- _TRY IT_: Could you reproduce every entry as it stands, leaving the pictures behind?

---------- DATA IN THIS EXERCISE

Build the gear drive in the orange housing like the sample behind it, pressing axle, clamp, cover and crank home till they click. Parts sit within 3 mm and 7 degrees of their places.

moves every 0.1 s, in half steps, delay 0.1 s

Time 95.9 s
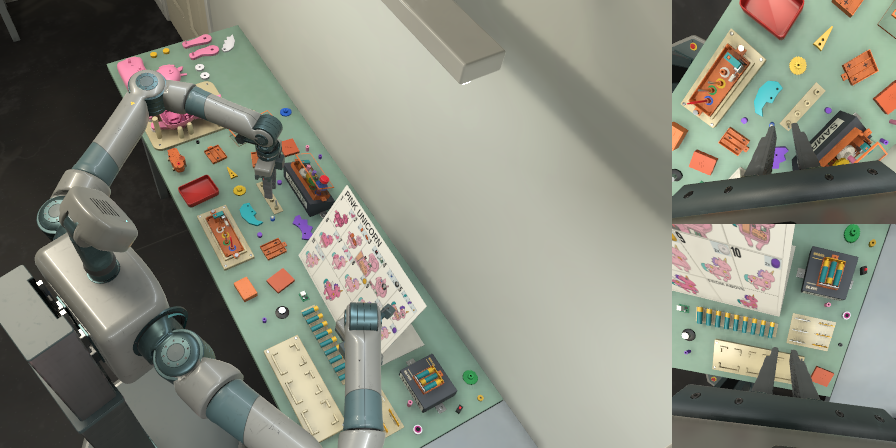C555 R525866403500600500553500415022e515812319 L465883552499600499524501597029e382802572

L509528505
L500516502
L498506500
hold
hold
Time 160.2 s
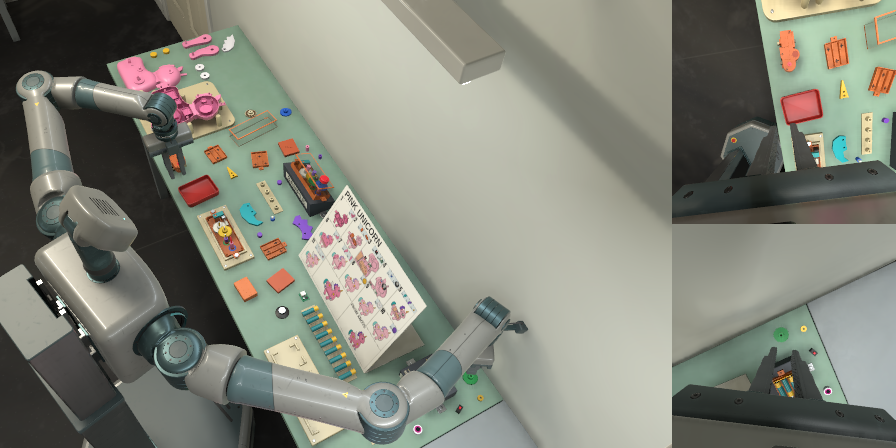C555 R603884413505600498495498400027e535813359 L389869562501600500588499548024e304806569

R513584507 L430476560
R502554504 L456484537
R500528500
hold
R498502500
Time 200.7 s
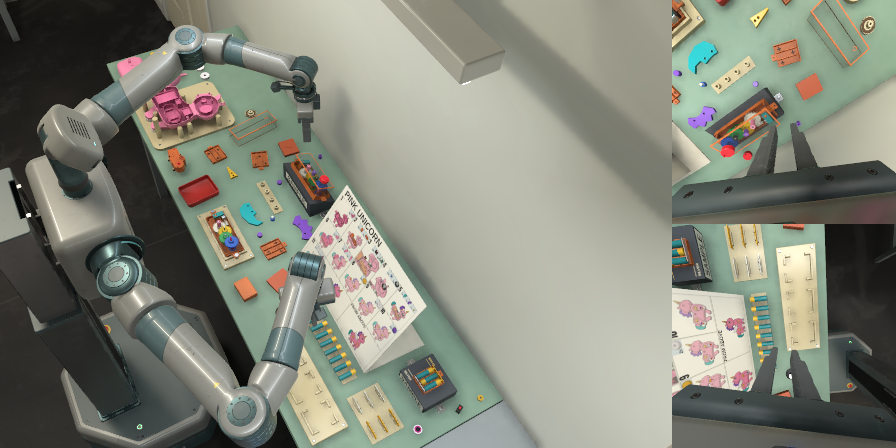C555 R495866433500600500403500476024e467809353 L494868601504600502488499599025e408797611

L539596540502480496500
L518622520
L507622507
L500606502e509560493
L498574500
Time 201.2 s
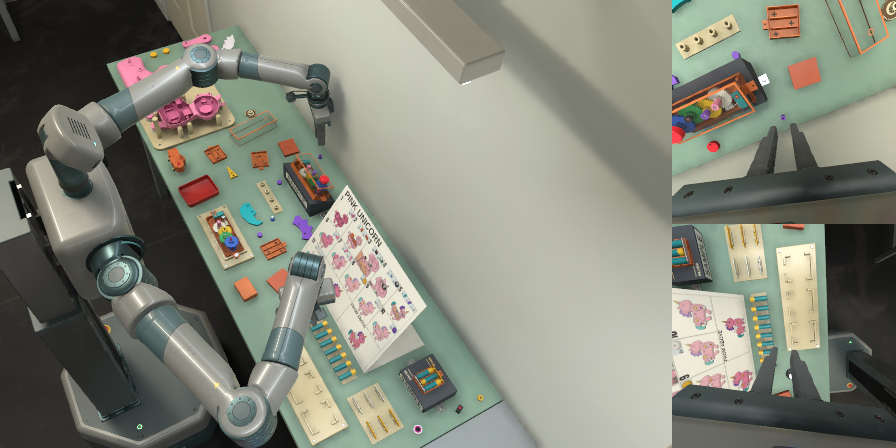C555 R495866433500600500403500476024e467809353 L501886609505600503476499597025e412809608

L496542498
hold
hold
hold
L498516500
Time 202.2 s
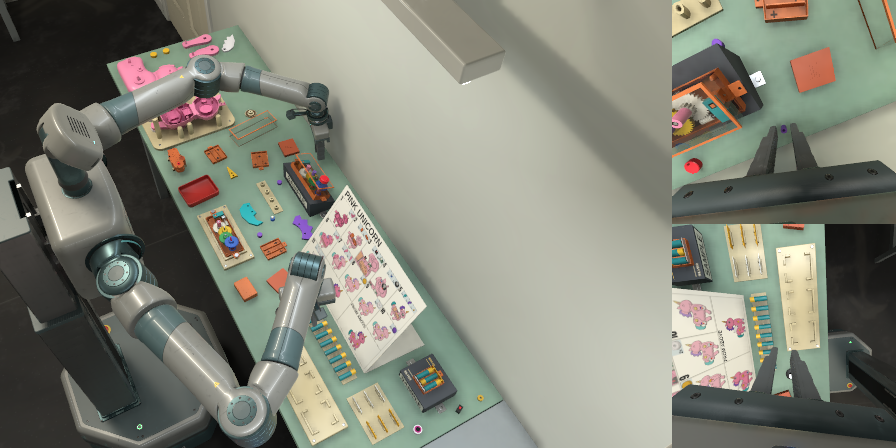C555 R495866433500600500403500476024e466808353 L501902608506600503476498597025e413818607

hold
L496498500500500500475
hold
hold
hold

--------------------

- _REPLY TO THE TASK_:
Build the gear drive in the orange housing like the sample behind it, pressing axle, clamp, cover and crank home till they click. Parts sit within 3 mm and 7 degrees of their places.

moves every 0.1 s, in half steps, delay 0.1 s

Time 95.9 s
C555 R525866403500600500553500415022e515812319 L465883552499600499524501597029e382802572

L509528505
L500516502
L498506500
hold
hold
Time 160.2 s
C555 R603884413505600498495498400027e535813359 L389869562501600500588499548024e304806569

R513584507 L430476560
R502554504 L456484537
R500528500
hold
R498502500
Time 200.7 s
C555 R495866433500600500403500476024e467809353 L494868601504600502488499599025e408797611

L539596540502480496500
L518622520
L507622507
L500606502e509560493
L498574500
Time 201.2 s
C555 R495866433500600500403500476024e467809353 L501886609505600503476499597025e412809608

L496542498
hold
hold
hold
L498516500
Time 202.2 s
C555 R495866433500600500403500476024e466808353 L501902608506600503476498597025e413818607

hold
L496498500500500500475
hold
hold
hold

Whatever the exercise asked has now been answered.